Mais cette exaltation de la première heure et ces fusées d’orgueil ne tardèrent pas à se dissiper devant l’affreuse réalité des faits. Augsbourg n’était pas plus facile à défendre que Munich, et l’armée, débandée, ne voulait ni se rassembler ni combattre : généraux, courtisans, ministres, tous demandaient la paix à haute voix. Le maréchal Torring ayant émis l’idée que l’électeur, à la tête de ses troupes, pourrait aller rejoindre l’armée française sur le Rhin et combattre avec elle, comme son aïeul avait fait dans la dernière guerre de Louis XIV, le successeur de Seckendorf dans le commandement de l’armée ne lui répondit que par un éclat de rire.
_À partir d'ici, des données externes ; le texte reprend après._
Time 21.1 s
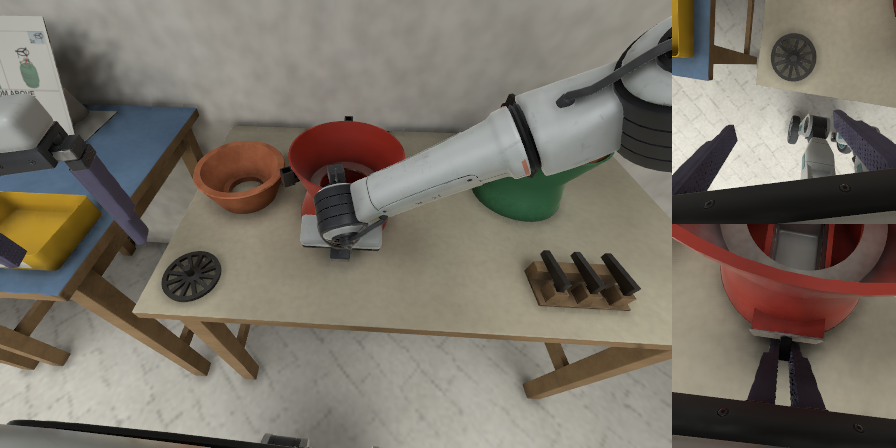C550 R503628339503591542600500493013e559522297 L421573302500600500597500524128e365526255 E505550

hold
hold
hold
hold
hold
C’était, en un mot, un murmure général qui assourdissait les oreilles du pauvre prince. Il lui fallait donc se rendre ou bien fuir seul, abandonné de tous les siens, sans savoir où poser sa tête et n’ayant pas même, comme son père, la ressource de chercher un asile dans les cités impériales qu’il n’avait pas le droit de se faire ouvrir. La nécessité était si cruelle et parlait si haut que Chavigny eut à peine le courage de le blâmer, lorsque, mandé chez lui le 19 avril, il le trouva la tête basse, balbutiant des excuses embarrassées, mais résigné et vaincu. Un traité de paix était sur la table, déjà revêtu de sa signature. C’était Seckendorf, sortant de sa retraite simulée, qui l’avait apporté tout rédigé d’avance par le ministre Colloredo, lequel s’était tenu lui-même en observation pendant cette rapide campagne sur

  1. Chavigny à d’Argenson, 7-15 avril 1745. (Correspondance de Bavière. — Ministère des affaires étrangères.)